The first two arguments to lm are formula and data . Since formula is specified here, lm will pick up the next argument it is given (the relevant zipcode-specific chunk of Sealed ) as the data argument ...

You are applying the function:

x <- function(df) {
      lm(Sealed$hhincome ~ Sealed$square_footage)
}

to each subset of your data, so we shouldn't be surprised that the output each time is exactly

lm(Sealed$hhincome ~ Sealed$square_footage)

right? Try replacing Sealed with df inside your function. That way you're referring to the variables in each individual piece passed to the function, not the whole variable in the data frame Sealed .

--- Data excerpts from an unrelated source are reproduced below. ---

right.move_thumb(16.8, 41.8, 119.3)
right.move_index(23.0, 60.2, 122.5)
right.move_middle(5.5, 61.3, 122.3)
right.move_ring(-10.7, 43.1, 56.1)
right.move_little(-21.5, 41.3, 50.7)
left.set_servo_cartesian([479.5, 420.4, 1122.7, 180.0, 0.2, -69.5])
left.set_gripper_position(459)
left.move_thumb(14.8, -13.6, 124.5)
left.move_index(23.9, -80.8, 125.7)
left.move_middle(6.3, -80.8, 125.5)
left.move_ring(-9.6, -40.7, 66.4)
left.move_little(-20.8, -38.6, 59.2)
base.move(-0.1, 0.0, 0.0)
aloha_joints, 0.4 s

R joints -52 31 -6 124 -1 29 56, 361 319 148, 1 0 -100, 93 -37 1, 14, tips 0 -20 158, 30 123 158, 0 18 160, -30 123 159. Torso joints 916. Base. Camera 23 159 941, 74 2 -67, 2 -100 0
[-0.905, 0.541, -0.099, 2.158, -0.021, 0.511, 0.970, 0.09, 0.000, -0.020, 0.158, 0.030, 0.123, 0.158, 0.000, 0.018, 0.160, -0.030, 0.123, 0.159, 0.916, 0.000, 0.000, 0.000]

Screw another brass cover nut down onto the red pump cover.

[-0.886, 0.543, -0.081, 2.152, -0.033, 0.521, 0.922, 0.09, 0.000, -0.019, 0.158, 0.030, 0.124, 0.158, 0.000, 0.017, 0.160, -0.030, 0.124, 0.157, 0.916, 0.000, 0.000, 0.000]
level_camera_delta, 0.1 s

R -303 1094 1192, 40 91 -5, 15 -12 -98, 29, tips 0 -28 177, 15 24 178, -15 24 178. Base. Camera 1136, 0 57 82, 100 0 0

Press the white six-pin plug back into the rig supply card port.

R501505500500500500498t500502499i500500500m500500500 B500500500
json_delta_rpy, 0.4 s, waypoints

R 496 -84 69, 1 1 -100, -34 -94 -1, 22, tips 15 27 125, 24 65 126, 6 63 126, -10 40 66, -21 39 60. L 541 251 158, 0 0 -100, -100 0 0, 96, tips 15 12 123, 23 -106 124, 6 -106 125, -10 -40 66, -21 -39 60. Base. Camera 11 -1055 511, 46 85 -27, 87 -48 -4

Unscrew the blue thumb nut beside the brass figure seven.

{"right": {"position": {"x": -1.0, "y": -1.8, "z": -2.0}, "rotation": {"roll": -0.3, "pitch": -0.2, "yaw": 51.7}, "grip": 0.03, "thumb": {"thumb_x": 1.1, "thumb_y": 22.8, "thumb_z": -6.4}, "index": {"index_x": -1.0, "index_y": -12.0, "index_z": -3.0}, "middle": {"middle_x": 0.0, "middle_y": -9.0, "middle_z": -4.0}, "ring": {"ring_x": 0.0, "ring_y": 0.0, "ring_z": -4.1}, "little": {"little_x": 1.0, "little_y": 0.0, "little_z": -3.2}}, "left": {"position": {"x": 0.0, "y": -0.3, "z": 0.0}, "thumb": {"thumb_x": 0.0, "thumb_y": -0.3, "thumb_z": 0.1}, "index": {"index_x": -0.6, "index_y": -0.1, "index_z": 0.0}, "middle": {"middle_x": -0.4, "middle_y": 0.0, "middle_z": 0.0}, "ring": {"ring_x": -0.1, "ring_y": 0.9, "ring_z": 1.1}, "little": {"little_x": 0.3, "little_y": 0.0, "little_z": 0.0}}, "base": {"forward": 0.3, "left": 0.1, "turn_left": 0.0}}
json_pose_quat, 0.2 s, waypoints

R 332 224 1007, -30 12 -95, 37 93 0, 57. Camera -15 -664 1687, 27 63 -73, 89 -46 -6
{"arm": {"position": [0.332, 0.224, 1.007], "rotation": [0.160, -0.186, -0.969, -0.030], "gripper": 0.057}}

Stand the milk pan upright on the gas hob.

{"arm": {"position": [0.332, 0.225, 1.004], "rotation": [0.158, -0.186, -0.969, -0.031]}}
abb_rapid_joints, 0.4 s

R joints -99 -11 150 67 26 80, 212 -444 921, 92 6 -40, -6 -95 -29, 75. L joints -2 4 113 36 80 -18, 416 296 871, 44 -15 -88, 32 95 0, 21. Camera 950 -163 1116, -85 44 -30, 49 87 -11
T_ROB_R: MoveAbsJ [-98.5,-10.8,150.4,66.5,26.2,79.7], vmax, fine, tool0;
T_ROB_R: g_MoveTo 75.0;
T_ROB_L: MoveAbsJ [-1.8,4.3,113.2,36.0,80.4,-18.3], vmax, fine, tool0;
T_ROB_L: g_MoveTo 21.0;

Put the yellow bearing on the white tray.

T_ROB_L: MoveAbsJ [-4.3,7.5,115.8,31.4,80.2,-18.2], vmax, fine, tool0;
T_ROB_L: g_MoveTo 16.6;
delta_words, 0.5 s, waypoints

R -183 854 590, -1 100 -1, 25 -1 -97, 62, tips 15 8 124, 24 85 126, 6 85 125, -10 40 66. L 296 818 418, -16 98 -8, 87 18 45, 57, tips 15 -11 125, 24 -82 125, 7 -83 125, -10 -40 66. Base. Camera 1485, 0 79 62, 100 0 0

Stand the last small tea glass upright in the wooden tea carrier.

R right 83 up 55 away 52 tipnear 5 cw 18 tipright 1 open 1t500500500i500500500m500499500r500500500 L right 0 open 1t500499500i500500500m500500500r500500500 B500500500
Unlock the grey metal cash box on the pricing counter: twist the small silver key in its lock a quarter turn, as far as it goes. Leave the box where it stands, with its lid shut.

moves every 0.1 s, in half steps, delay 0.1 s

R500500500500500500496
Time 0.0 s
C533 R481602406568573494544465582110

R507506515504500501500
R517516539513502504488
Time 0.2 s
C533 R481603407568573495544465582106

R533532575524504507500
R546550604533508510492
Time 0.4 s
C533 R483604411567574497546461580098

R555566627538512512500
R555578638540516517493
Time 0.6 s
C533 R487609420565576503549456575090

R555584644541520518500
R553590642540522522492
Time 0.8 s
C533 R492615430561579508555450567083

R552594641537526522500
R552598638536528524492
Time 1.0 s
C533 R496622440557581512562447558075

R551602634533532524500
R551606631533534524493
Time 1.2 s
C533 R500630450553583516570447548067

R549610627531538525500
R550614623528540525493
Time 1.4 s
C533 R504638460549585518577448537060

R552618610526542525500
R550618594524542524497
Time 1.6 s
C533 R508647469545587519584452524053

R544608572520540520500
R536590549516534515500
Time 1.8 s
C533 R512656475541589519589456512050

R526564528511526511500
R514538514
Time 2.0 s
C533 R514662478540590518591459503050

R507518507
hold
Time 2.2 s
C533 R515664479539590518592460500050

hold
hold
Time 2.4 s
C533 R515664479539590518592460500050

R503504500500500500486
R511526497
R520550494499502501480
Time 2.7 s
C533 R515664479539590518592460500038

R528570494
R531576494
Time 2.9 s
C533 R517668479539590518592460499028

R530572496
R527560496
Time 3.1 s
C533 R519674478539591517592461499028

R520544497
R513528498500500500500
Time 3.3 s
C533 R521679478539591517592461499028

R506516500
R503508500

The issue is not with plyr but rather in the definition of the function. You are calling a function, but not doing anything with the variable.

As an analogy,

 myFun <- function(x) {
    3 * 7
  }

    >  myFun(2)
    [1] 21
    >  myFun(578)
    [1] 21

If you run this function on different values of x, it will still give you 21, no matter what x is. That is, there is no reference to x within the function. In my silly example, the correction is obvious; in your function above, the confusion is understandable. The $hhincome and $square_footage should conceivably serve as variables.

But you want your x to vary over what comes before the $ . As @Joran correctly pointed out, swap sealed$hhincome with df$hhincome (and same for $squ.. ) and that will help.